転落しないように生木を掴んで、踵を擦って慎重に越えたことから「カガスリ」と呼ばれるようになった、というその逸話からすれば、確かにこの道はいささか穏やかに過ぎる。いにしえのカガスリ道は、いったいどこに通ってたんだろうか?浪漫ですなあ・・・。

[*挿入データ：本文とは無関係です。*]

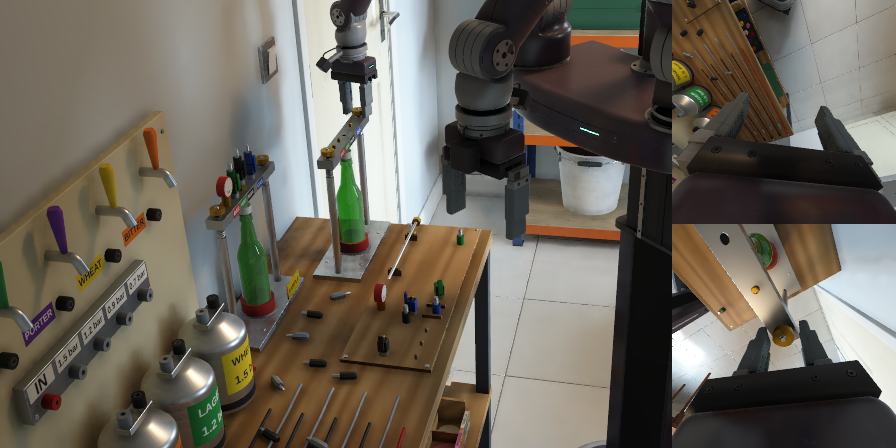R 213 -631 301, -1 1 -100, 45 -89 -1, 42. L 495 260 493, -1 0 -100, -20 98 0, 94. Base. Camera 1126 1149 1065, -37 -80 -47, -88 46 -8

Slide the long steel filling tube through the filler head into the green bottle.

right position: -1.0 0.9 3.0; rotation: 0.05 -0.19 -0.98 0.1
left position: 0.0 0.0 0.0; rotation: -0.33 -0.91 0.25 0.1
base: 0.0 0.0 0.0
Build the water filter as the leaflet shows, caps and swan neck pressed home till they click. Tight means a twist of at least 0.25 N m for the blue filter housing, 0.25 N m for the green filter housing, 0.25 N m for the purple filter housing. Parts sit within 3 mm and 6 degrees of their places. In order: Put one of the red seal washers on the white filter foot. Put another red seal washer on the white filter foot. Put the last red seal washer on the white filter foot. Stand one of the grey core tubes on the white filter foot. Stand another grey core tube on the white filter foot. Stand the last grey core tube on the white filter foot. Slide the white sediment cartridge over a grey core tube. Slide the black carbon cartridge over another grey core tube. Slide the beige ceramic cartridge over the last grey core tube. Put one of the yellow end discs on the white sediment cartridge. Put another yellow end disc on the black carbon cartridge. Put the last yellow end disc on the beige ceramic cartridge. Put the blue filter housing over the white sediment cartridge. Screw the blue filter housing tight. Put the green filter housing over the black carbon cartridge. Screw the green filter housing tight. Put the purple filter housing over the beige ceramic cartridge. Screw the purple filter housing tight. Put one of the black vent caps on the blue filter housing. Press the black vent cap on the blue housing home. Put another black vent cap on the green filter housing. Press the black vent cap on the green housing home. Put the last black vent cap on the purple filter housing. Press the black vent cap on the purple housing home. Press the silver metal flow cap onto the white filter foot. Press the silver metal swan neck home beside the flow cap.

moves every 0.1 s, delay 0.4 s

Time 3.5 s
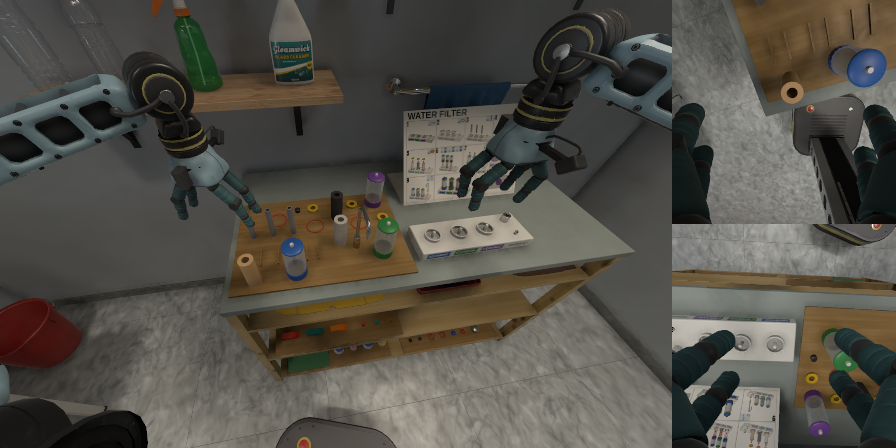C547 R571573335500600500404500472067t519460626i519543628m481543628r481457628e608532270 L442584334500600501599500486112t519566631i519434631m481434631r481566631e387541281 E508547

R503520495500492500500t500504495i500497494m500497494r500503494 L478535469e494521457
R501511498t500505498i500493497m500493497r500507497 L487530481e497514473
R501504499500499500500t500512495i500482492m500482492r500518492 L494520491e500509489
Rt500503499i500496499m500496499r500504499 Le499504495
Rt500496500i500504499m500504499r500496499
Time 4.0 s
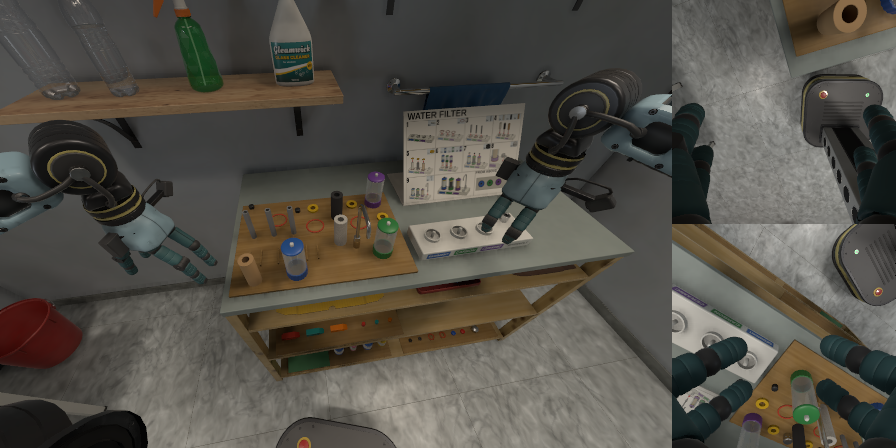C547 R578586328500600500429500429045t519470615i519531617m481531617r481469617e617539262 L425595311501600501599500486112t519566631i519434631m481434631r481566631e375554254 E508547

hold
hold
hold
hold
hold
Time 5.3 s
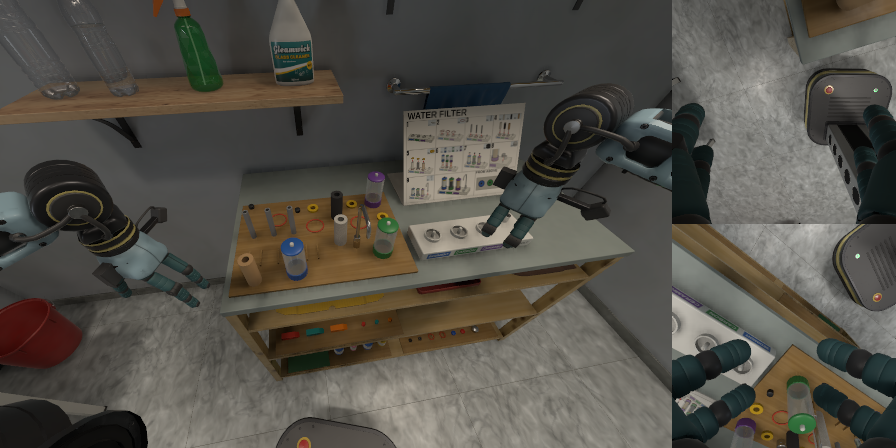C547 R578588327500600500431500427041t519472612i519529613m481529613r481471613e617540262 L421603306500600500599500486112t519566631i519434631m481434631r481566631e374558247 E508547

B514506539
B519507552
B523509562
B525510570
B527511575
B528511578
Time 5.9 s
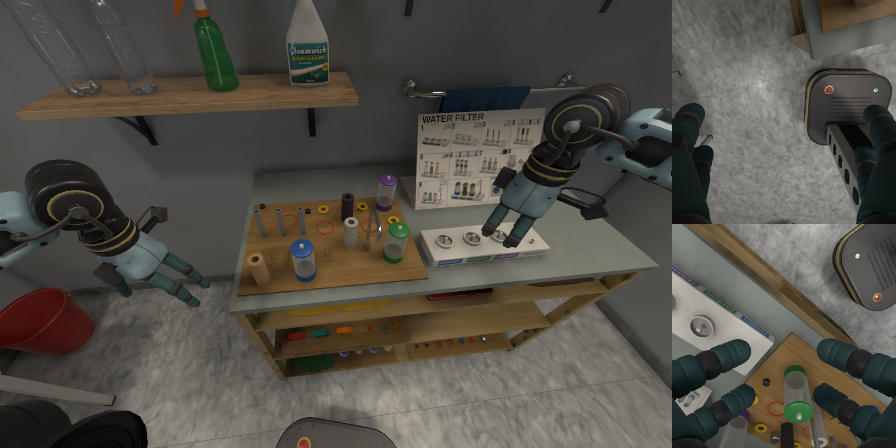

隧道脇に、旅人を護る道祖神が祀られていたのは伊達じゃないってことか。ちなみにあの道祖神碑、1811(文化8)年の建立だとか。
それでも真ん中あたりは
険路の片鱗を見せる。
牛馬や荷車なんかは、これでもギリギリだっただろうな・・・。
上の写真も、そしてこれも振り返りアングルだが、
東側へと抜けたところだったと思われる一枚。
中央のヤツはなんだっけ・・・(笑)。また再訪せなイカンですな。
最後に、新トンネル、その名も「新八知山トンネル」について。初回に触れたとおり、今年2017年2月25日に開通式が行われ、同日供用開始された。詳しくは三重県HPのこのページ参照↓
(この手のページってけっこうすぐに見られなくなるから、お早めに)
ページ内下部に、「関連資料」として並列する新旧の東側坑口の写真を見ることができるが、それを見ると旧隧道に起こった(好ましからざる)変化が見て取れる。
①金網で閉鎖(扉付き完封?)
②坑口の周囲がモルタルで固められてしまった
③道祖神碑が見当たらない
①②に関しては、(伝聞情報だが)隧道内で希少な蝙蝠の生息が確認されたために、旧隧道は存置される方針とのことだったので、実際そういう方向の処置になっているのかな、と。廃止する(棄てる)隧道ならば、わざわざモルタルはないもんな。今後も観察などで入ることが想定されている、ということか。そういう点では、ありがたいことかもね。
③が気になるが、おそらく移設されたのだろう・・・と思いたい。新トンネル右手に何やらスペースがあるので、そこかも?
まあそのうち、新トンネルチェックと旧隧道へのねぎらいに再訪したい所存である。
最後に、おまけ。
国道422号のシール。三重県オリジナルか?
隧道東側の橋(たぶん名前は八知山橋)近くのガードレールに貼付されていたものだったと思う。当然、今では道路もろとも撤去されてしまっただろうが。
以上、完結。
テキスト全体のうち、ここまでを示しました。